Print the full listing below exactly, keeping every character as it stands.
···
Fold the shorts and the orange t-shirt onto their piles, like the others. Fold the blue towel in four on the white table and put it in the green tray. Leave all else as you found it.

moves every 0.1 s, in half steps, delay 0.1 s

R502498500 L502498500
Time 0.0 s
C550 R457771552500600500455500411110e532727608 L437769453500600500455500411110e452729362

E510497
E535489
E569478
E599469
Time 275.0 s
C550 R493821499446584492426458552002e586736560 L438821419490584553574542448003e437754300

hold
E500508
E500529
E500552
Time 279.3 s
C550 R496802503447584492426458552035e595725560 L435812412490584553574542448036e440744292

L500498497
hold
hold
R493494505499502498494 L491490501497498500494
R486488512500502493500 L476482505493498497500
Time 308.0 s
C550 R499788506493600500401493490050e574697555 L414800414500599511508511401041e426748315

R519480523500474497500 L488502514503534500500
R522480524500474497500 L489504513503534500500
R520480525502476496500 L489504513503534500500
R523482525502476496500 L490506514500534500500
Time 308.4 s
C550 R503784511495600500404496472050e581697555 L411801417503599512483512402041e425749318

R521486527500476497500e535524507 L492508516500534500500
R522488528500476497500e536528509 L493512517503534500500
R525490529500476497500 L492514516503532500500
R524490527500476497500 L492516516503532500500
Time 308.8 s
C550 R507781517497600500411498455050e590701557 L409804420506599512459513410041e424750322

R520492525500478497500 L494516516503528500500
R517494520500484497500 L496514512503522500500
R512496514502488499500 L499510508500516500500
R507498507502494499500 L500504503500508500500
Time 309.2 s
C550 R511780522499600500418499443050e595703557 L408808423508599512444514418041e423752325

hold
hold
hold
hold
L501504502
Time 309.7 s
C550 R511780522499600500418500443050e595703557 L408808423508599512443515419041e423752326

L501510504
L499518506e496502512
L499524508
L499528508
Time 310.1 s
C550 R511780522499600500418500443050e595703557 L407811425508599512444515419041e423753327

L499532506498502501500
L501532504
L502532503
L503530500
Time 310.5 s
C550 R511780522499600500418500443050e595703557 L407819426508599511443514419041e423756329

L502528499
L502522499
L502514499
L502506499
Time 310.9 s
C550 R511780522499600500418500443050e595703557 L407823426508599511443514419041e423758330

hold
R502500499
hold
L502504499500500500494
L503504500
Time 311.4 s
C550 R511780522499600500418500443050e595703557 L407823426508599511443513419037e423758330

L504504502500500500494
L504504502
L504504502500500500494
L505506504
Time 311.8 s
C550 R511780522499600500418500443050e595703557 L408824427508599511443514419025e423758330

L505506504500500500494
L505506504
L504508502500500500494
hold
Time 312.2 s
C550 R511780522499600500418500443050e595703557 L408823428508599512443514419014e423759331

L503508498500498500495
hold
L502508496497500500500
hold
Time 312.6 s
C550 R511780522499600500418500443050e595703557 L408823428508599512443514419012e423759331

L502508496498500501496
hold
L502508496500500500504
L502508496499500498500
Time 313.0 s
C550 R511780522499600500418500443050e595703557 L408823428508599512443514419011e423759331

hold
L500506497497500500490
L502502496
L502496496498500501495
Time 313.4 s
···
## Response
Fold the shorts and the orange t-shirt onto their piles, like the others. Fold the blue towel in four on the white table and put it in the green tray. Leave all else as you found it.

moves every 0.1 s, in half steps, delay 0.1 s

R502498500 L502498500
Time 0.0 s
C550 R457771552500600500455500411110e532727608 L437769453500600500455500411110e452729362

E510497
E535489
E569478
E599469
Time 275.0 s
C550 R493821499446584492426458552002e586736560 L438821419490584553574542448003e437754300

hold
E500508
E500529
E500552
Time 279.3 s
C550 R496802503447584492426458552035e595725560 L435812412490584553574542448036e440744292

L500498497
hold
hold
R493494505499502498494 L491490501497498500494
R486488512500502493500 L476482505493498497500
Time 308.0 s
C550 R499788506493600500401493490050e574697555 L414800414500599511508511401041e426748315

R519480523500474497500 L488502514503534500500
R522480524500474497500 L489504513503534500500
R520480525502476496500 L489504513503534500500
R523482525502476496500 L490506514500534500500
Time 308.4 s
C550 R503784511495600500404496472050e581697555 L411801417503599512483512402041e425749318

R521486527500476497500e535524507 L492508516500534500500
R522488528500476497500e536528509 L493512517503534500500
R525490529500476497500 L492514516503532500500
R524490527500476497500 L492516516503532500500
Time 308.8 s
C550 R507781517497600500411498455050e590701557 L409804420506599512459513410041e424750322

R520492525500478497500 L494516516503528500500
R517494520500484497500 L496514512503522500500
R512496514502488499500 L499510508500516500500
R507498507502494499500 L500504503500508500500
Time 309.2 s
C550 R511780522499600500418499443050e595703557 L408808423508599512444514418041e423752325

hold
hold
hold
hold
L501504502
Time 309.7 s
C550 R511780522499600500418500443050e595703557 L408808423508599512443515419041e423752326

L501510504
L499518506e496502512
L499524508
L499528508
Time 310.1 s
C550 R511780522499600500418500443050e595703557 L407811425508599512444515419041e423753327

L499532506498502501500
L501532504
L502532503
L503530500
Time 310.5 s
C550 R511780522499600500418500443050e595703557 L407819426508599511443514419041e423756329

L502528499
L502522499
L502514499
L502506499
Time 310.9 s
C550 R511780522499600500418500443050e595703557 L407823426508599511443514419041e423758330

hold
R502500499
hold
L502504499500500500494
L503504500
Time 311.4 s
C550 R511780522499600500418500443050e595703557 L407823426508599511443513419037e423758330

L504504502500500500494
L504504502
L504504502500500500494
L505506504
Time 311.8 s
C550 R511780522499600500418500443050e595703557 L408824427508599511443514419025e423758330

L505506504500500500494
L505506504
L504508502500500500494
hold
Time 312.2 s
C550 R511780522499600500418500443050e595703557 L408823428508599512443514419014e423759331

L503508498500498500495
hold
L502508496497500500500
hold
Time 312.6 s
C550 R511780522499600500418500443050e595703557 L408823428508599512443514419012e423759331

L502508496498500501496
hold
L502508496500500500504
L502508496499500498500
Time 313.0 s
C550 R511780522499600500418500443050e595703557 L408823428508599512443514419011e423759331

hold
L500506497497500500490
L502502496
L502496496498500501495
Time 313.4 s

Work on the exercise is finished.